Thoratec is updating the warning for its recalled HeartMate II left ventricular assist device, which has been linked to eight deaths or serious injuries. According to Mass Device, the company updated its warning to say that patients who first had an older controller and then switched to the pocket controller were exposed to greater risks. The company said that the issue is attributed to “[f]ailure to completely connect the driveline during the process of exchanging pocket system controllers,” carries a greater risk for patients who originally had an older controller model and then tried to upgrade to the newer pocket controller.
“Patients who received the pocket controller as a replacement for an older model (EPC system controller) may be at a higher risk of experiencing difficulty in the controller exchange process, as there are differences between the 2 controller models, especially differences related to the connection of the driveline,” said Thoratec.
In a press release, Thoratec said the rate of serious injury or death associated with the device was 1.5 percent, (8 out of 523) for patients that switch from an older controller to the pocket model.

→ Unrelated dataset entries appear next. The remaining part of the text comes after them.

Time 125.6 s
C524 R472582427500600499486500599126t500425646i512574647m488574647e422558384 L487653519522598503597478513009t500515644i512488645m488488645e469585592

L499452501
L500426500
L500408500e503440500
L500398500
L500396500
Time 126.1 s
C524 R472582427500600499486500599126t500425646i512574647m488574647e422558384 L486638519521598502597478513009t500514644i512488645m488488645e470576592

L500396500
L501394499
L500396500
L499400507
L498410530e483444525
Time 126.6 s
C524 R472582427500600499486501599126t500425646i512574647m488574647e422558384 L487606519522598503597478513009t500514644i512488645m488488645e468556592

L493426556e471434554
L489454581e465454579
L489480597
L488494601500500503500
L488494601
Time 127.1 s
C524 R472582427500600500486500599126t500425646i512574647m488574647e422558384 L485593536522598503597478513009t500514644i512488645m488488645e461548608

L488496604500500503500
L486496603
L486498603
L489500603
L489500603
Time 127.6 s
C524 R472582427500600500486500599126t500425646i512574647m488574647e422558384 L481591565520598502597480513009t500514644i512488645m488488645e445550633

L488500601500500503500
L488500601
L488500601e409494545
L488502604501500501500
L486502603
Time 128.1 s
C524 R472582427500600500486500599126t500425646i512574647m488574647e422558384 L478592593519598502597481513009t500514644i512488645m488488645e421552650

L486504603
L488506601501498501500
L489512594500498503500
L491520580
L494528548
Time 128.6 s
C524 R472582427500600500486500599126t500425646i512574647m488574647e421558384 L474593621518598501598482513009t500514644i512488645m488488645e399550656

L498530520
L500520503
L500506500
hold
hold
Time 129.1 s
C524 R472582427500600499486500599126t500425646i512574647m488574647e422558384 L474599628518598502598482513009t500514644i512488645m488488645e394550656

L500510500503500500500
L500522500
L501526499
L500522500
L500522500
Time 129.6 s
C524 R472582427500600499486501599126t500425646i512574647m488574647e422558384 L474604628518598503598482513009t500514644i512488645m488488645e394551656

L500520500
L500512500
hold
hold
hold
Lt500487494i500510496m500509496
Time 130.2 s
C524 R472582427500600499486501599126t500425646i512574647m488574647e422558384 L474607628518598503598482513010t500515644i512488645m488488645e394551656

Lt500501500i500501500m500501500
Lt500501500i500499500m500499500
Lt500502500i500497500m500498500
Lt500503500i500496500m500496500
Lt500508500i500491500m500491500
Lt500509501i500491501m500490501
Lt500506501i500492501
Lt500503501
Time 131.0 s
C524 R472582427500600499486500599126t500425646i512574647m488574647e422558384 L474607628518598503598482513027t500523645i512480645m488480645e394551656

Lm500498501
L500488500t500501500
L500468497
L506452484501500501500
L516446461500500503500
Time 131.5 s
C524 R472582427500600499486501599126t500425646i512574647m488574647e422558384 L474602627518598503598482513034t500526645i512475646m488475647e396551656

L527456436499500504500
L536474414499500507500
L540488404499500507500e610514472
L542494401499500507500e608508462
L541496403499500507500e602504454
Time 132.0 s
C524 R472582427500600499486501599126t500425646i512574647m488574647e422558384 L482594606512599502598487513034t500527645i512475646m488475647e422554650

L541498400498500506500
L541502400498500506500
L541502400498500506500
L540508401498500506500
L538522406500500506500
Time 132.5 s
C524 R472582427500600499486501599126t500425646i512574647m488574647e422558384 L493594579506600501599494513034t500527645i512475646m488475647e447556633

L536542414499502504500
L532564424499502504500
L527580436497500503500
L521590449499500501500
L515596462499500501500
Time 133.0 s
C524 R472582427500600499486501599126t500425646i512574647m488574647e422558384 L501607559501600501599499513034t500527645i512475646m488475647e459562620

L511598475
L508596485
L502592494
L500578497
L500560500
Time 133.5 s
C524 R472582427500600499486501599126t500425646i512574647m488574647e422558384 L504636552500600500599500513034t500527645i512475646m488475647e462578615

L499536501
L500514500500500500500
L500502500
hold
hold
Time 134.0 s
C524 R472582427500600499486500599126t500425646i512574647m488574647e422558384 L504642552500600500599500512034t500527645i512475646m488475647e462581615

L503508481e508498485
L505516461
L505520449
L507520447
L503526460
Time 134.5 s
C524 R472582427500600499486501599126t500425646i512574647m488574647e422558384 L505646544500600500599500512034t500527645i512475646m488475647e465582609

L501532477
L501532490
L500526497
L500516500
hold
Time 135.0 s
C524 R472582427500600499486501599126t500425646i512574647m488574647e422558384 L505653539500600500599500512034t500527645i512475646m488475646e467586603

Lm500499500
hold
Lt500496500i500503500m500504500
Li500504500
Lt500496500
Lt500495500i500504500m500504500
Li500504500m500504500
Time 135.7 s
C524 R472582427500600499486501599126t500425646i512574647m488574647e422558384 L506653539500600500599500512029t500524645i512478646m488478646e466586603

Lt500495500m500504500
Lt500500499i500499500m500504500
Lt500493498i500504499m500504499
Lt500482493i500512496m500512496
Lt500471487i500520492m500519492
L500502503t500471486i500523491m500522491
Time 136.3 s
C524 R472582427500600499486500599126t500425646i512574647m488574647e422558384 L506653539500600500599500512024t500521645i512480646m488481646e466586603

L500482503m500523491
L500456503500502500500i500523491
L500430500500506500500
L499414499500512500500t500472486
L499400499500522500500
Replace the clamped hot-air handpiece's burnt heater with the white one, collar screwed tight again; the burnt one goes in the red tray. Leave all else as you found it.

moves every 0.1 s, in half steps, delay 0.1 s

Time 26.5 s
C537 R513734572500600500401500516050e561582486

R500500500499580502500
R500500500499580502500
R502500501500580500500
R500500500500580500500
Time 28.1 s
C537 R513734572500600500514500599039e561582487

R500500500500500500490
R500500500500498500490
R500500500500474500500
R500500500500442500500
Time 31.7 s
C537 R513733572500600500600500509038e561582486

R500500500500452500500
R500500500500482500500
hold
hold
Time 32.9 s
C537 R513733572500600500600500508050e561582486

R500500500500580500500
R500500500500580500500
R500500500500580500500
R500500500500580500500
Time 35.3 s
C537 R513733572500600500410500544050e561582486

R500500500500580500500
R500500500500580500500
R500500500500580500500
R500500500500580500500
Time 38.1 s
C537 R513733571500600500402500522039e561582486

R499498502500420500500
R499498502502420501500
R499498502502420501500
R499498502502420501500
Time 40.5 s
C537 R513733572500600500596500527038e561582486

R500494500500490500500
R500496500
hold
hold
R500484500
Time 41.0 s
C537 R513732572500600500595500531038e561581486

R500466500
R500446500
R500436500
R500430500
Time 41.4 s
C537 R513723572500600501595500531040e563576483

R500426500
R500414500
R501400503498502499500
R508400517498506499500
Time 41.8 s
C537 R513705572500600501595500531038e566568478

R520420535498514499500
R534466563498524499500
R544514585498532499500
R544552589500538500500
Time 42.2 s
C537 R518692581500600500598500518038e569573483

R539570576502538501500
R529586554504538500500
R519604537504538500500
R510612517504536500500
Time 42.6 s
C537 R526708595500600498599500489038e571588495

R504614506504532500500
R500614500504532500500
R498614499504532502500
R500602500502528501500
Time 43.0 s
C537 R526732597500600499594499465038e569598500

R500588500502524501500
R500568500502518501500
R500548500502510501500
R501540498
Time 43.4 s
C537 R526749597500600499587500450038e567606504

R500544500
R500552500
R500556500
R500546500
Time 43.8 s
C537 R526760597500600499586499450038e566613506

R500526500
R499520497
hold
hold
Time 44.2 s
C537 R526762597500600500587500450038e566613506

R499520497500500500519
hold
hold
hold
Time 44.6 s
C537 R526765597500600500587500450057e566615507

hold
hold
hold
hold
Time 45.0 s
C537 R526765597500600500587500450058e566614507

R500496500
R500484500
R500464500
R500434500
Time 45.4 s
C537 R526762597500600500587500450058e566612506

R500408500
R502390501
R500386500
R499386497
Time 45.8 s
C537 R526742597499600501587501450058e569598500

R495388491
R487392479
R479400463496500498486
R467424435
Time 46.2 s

For patients switching from 1 pocket controller to another, the rate is 0.1 percent.
The recall was initially issued earlier this month. At the time, 4 deaths and 5 incidences of loss of consciousness or other signs of hypoperfusion were reported. Thoratec said that eight of the nine cases had been initially trained to use its older EPC system but were using the pocket controller.
Thoratec received premarket approval for the pocket controller last May. Over 2,000 patients have been prescribed the device since that time. The company said that people were “at a higher risk of experiencing difficulty in the controller exchange process,” if they were first given an older HeartMate II controller and then switched over to the pocket version.